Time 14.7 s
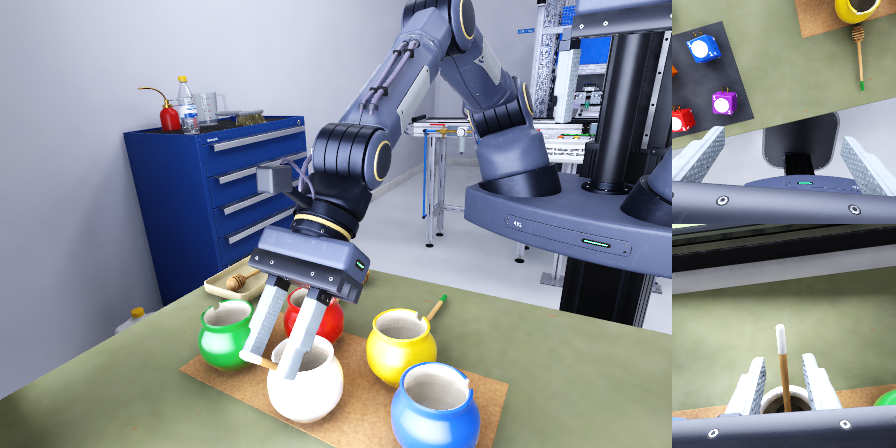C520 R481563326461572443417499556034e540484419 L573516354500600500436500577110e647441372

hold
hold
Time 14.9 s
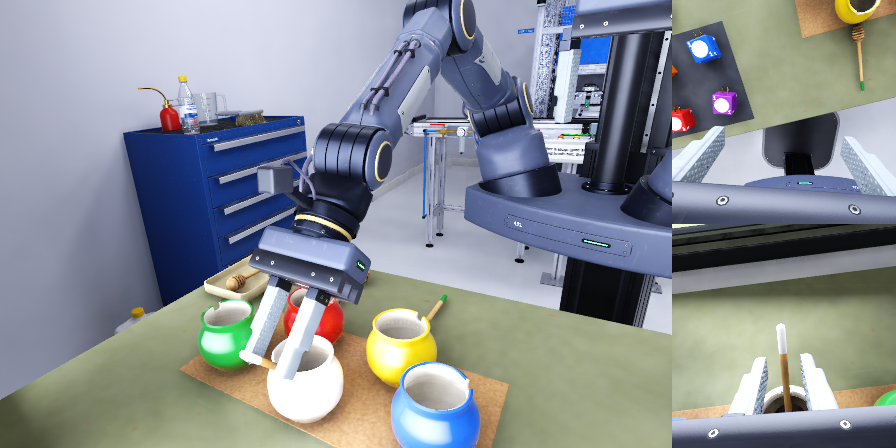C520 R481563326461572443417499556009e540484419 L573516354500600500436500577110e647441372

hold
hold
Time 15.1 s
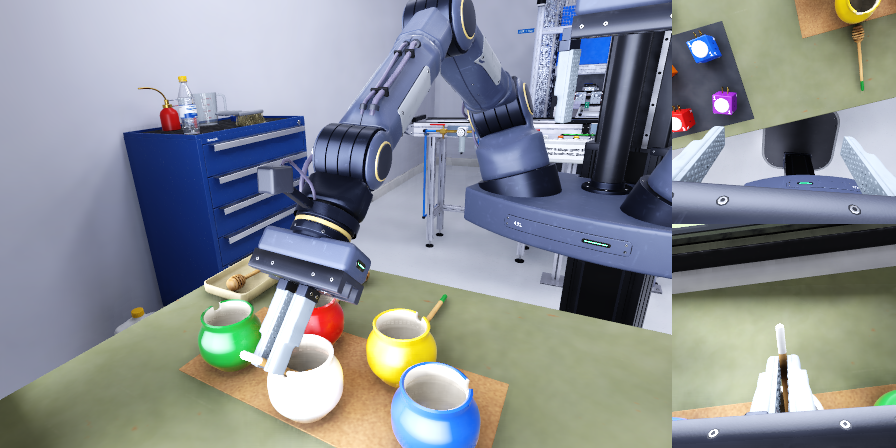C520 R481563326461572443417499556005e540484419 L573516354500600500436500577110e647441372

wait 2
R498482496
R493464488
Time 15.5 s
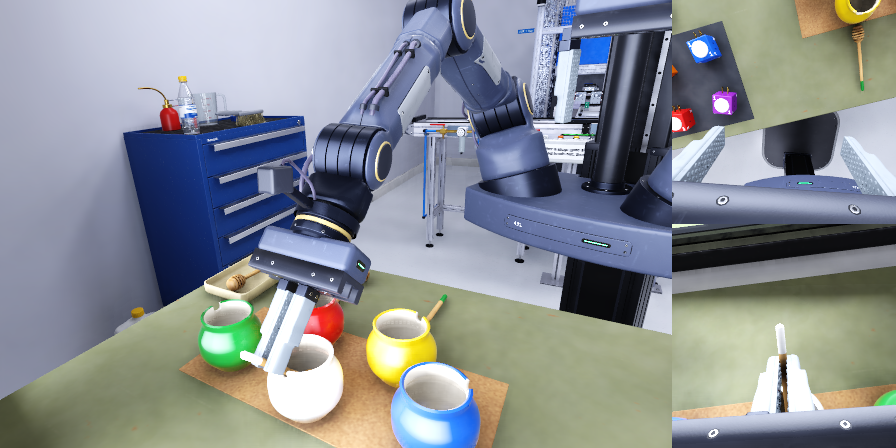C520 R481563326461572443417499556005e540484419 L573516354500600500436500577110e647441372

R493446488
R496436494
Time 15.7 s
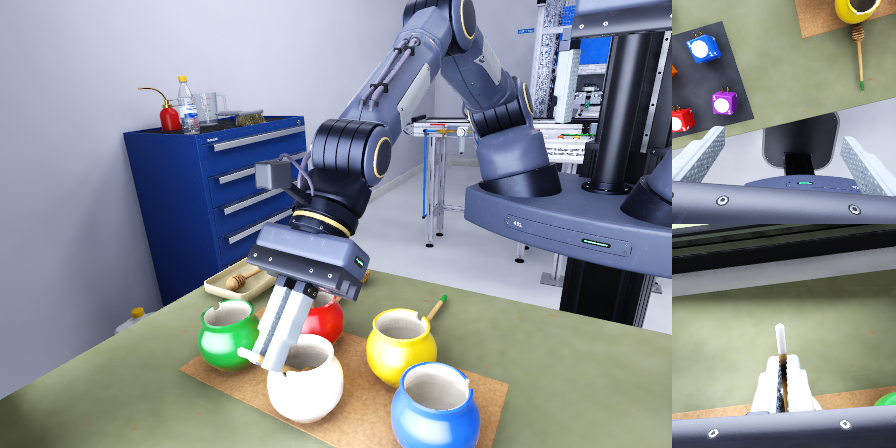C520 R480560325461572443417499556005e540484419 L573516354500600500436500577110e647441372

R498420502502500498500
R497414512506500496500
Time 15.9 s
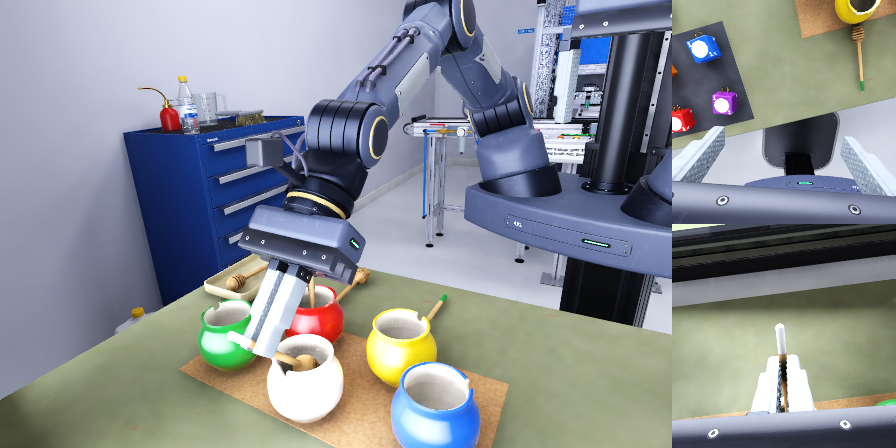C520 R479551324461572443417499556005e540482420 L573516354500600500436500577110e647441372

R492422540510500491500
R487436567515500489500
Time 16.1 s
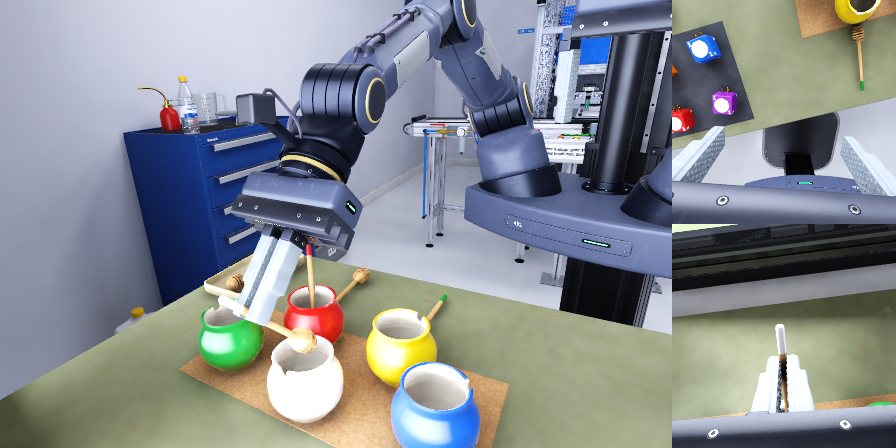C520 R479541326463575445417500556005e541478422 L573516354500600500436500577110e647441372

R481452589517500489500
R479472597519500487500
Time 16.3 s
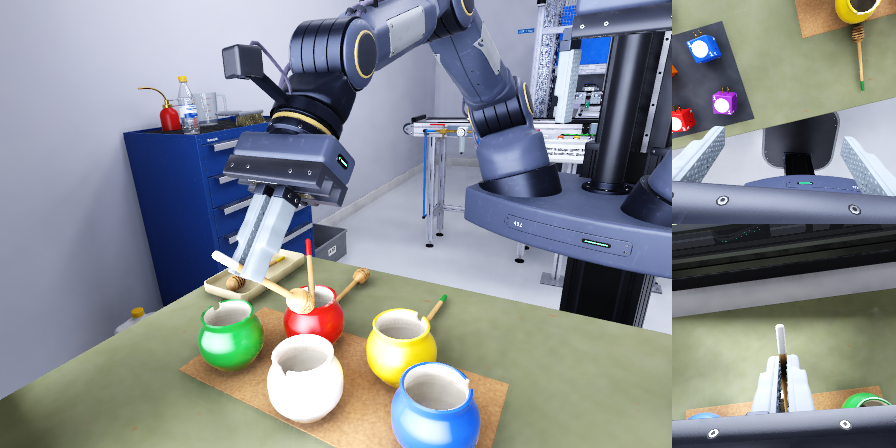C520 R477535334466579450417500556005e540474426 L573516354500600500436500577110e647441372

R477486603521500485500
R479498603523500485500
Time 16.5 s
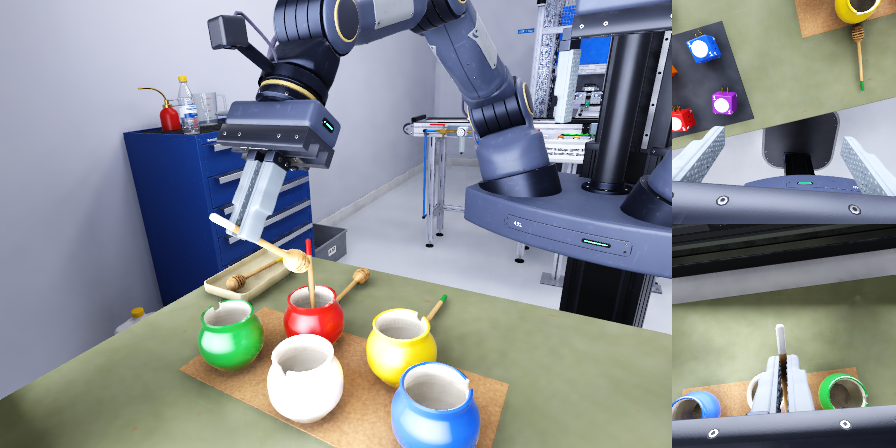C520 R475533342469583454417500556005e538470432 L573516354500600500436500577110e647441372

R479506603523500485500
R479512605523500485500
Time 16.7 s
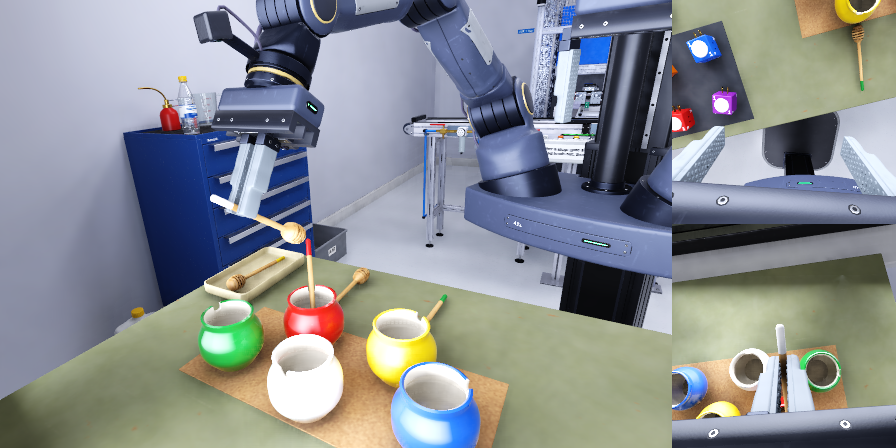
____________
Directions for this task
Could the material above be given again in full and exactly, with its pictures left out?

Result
Time 14.7 s
C520 R481563326461572443417499556034e540484419 L573516354500600500436500577110e647441372

hold
hold
Time 14.9 s
C520 R481563326461572443417499556009e540484419 L573516354500600500436500577110e647441372

hold
hold
Time 15.1 s
C520 R481563326461572443417499556005e540484419 L573516354500600500436500577110e647441372

wait 2
R498482496
R493464488
Time 15.5 s
C520 R481563326461572443417499556005e540484419 L573516354500600500436500577110e647441372

R493446488
R496436494
Time 15.7 s
C520 R480560325461572443417499556005e540484419 L573516354500600500436500577110e647441372

R498420502502500498500
R497414512506500496500
Time 15.9 s
C520 R479551324461572443417499556005e540482420 L573516354500600500436500577110e647441372

R492422540510500491500
R487436567515500489500
Time 16.1 s
C520 R479541326463575445417500556005e541478422 L573516354500600500436500577110e647441372

R481452589517500489500
R479472597519500487500
Time 16.3 s
C520 R477535334466579450417500556005e540474426 L573516354500600500436500577110e647441372

R477486603521500485500
R479498603523500485500
Time 16.5 s
C520 R475533342469583454417500556005e538470432 L573516354500600500436500577110e647441372

R479506603523500485500
R479512605523500485500
Time 16.7 s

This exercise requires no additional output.